Half of the private company respondents to Deloitte’s survey said the pandemic had a “moderate impact” on their board’s overall processes and practices. Just 17% of private companies reported an increase in the number of board meetings held, and 28% implemented a protocol of mixed in-person and virtual-only meetings. 

Because recent events required agility, this might seem like the right time to perform a board self-assessment. However, a question regarding the frequency of board self-assessment netted mixed results from Deloitte’s private company respondents.
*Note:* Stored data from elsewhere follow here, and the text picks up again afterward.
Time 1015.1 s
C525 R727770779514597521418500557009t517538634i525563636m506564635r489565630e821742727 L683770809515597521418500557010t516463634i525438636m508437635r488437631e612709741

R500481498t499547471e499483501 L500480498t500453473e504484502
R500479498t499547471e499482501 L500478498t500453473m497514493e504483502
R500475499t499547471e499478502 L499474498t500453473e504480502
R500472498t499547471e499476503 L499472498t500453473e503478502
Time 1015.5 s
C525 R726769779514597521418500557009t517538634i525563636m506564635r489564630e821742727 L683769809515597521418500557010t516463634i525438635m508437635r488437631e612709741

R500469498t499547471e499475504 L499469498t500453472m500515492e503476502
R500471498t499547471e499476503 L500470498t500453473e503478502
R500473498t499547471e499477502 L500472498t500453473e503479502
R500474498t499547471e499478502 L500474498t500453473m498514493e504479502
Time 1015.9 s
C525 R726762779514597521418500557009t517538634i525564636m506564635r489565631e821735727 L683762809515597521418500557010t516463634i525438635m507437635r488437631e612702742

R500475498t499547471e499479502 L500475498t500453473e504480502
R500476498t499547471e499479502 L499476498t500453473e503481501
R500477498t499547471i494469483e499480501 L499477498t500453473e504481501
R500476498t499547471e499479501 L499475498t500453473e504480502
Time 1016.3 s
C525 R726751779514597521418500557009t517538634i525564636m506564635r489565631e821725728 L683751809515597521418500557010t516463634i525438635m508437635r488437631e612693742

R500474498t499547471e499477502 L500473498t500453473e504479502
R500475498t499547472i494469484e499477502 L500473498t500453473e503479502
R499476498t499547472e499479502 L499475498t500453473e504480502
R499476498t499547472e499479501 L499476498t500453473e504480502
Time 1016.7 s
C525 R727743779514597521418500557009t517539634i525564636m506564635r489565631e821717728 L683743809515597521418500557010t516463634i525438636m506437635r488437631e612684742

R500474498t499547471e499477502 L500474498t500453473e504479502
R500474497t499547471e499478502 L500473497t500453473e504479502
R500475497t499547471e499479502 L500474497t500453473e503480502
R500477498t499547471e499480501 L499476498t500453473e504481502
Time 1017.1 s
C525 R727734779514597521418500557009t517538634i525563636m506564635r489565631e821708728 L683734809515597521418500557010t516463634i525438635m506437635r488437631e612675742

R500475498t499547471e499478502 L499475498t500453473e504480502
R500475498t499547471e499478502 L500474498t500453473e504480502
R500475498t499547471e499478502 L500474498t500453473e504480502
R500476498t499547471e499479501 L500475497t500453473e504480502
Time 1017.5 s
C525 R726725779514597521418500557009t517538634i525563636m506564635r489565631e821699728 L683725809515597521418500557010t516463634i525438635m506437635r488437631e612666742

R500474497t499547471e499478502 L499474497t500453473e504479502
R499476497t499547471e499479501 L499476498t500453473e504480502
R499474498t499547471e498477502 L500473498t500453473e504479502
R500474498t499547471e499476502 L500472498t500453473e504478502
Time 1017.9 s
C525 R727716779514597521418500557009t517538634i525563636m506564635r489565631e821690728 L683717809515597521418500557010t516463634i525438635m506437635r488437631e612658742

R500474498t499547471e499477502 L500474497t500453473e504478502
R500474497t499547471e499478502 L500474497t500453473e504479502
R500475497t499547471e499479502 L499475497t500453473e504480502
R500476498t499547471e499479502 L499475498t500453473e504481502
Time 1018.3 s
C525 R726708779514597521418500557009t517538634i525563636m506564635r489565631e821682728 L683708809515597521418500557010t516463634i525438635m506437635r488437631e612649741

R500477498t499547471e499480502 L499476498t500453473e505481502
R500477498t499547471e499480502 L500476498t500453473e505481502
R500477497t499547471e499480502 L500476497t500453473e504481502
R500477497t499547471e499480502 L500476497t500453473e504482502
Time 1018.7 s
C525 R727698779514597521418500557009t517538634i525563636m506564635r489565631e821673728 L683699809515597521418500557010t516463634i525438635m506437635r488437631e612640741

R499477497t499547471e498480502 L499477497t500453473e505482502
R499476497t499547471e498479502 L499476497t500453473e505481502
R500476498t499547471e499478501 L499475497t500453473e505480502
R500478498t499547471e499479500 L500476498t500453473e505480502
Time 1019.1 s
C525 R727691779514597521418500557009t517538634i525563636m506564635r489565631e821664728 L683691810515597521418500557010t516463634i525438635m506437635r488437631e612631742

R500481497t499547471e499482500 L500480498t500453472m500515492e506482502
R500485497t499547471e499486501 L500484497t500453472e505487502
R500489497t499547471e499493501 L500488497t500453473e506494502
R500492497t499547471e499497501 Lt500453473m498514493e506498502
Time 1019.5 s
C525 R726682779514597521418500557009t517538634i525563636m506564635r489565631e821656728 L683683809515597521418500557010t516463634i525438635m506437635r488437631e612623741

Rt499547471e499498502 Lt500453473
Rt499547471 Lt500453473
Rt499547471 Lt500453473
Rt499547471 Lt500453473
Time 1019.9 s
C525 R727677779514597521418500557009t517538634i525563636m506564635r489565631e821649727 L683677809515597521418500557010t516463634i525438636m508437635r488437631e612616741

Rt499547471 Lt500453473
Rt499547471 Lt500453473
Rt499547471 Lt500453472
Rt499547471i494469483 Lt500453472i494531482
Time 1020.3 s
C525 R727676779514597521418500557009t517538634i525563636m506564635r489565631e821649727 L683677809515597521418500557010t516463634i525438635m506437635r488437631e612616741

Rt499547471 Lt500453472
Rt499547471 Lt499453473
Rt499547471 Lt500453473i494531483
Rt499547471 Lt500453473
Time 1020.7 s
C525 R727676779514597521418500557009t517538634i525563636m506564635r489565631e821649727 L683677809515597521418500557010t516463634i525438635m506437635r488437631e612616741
While 41% are performing a board self-assessment annually, 23% reported that their boards “have never conducted a board assessment,” 15% undergo assessment every 2 to 3 years and 14% schedule the checkup on an as-needed basis. 

“About 25% of companies have not done an assessment. If you are one of those, I would say the time is now,” says Oven. “It’s important that you look ahead with your board.”

Strategic planning checked in as the highest priority for the boards surveyed, with growth factors (such as inflation, supply chain and acquisitions) a close second. Concerns around talent rounded out the top three. Each of these topics was ranked among the top three priorities by approximately 60% of boards surveyed. The topics that aren’t yet pushing the needle for the responding private company boards included ESG, crisis management and readiness, and DEI, all of which were noted as top priorities by fewer than 10% of respondents. 

Of the respondents, 51% state that they would like to see more of a focus on talent, with growth factors claiming the same percentage. Meanwhile, 46% would like to drive more spotlight to strategic planning issues. Oven called attention to the 23% of respondents who noted cybersecurity and data privacy as an area that requires more attention. 

“Directors should be thinking about things like, ‘Has the board been through a cyber event, simulation or game that helps them think about what they could do in the event of an incident?’ Because our cyber experts will tell you it’s not if, but when, a cyber event will happen.”